Search Result for "punctuation": 
Wordnet 3.0

NOUN (3)

1. something that makes repeated and regular interruptions or divisions;

2. the marks used to clarify meaning by indicating separation of words into sentences and clauses and phrases;
[syn: punctuation, punctuation mark]

3. the use of certain marks to clarify meaning of written material by grouping words grammatically into sentences and clauses and phrases;


The Collaborative International Dictionary of English v.0.48:

Punctuation \Punc`tu*a"tion\, n. [Cf. F. ponctuation.] (Gram.) The act or art of punctuating or pointing a writing or discourse; the art or mode of dividing literary composition into sentences, and members of a sentence, by means of points, so as to elucidate the author's meaning. [1913 Webster] Note: Punctuation, as the term is usually understood, is chiefly performed with four points: the period [.], the colon [:], the semicolon [;], and the comma [,]. Other points used in writing and printing, partly rhetorical and partly grammatical, are the note of interrogation [?], the note of exclamation [!], the parentheses [()], the dash [--], and brackets []. It was not until the 16th century that an approach was made to the present system of punctuation by the Manutii of Venice. With Caxton, oblique strokes took the place of commas and periods. [1913 Webster]
WordNet (r) 3.0 (2006):

punctuation n 1: something that makes repeated and regular interruptions or divisions 2: the marks used to clarify meaning by indicating separation of words into sentences and clauses and phrases [syn: punctuation, punctuation mark] 3: the use of certain marks to clarify meaning of written material by grouping words grammatically into sentences and clauses and phrases
Moby Thesaurus II by Grady Ward, 1.0:

36 Moby Thesaurus words for "punctuation": alphabet, ampersand, angle brackets, apostrophe, braces, colon, comma, dash, decimal point, diacritical mark, diagonal, dot, ellipsis, end stop, exclamation mark, full stop, hyphen, letter, parens, parentheses, period, point, punctuation marks, question mark, quotation marks, quotes, reference, reference mark, semicolon, single quotes, solidus, stop, tittle, virgule, writing system, written character
Bouvier's Law Dictionary, Revised 6th Ed (1856):

PUNCTUATION, construction.

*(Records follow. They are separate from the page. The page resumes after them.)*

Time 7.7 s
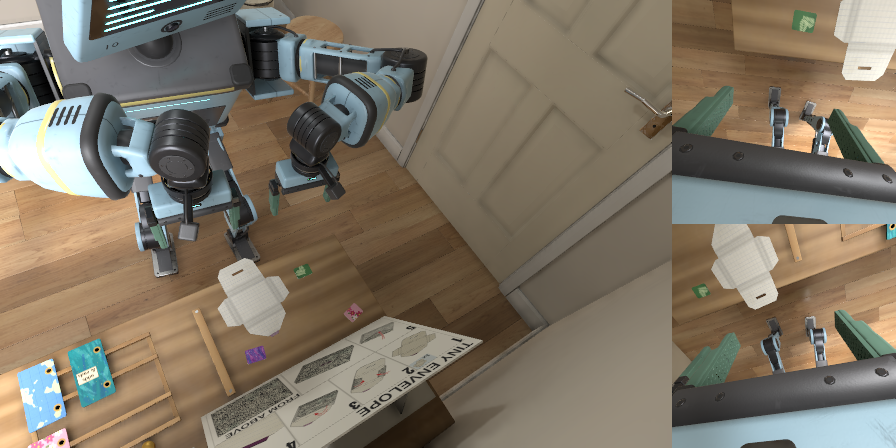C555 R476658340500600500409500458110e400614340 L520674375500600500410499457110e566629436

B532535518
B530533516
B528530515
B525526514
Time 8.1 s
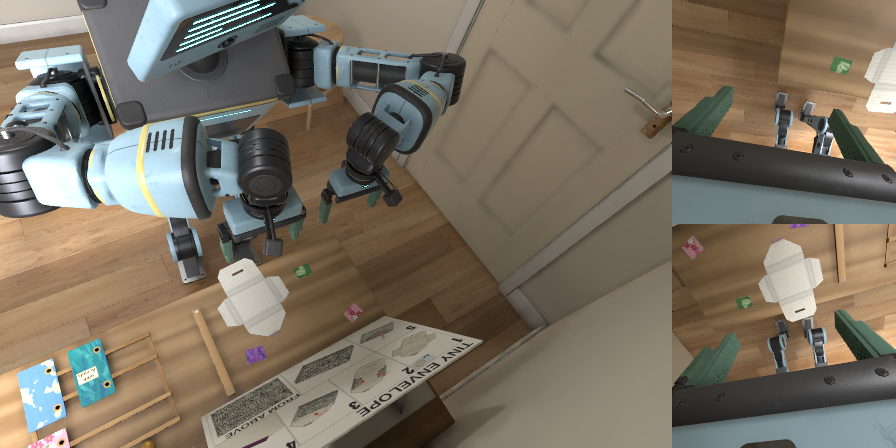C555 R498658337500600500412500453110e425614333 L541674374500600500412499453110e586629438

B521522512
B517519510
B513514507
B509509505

The act or method of placing points (q.v.) in a written or printed instrument. 2. By the word point is here understood all the points in grammar, as the comma, the semicolon, the colon, and the like. 3. All such instruments are to be construed without any regard to the punctuation; and in a case of doubt, they ought to be construed in such a manner that they may have some effect, rather than in one in which they would be nugatory. Vide Toull. liv. 3, t. 2, c. 5, n. 430; 4 T. R. 65; Barringt. on the Stat. 394, n. Vide article Points.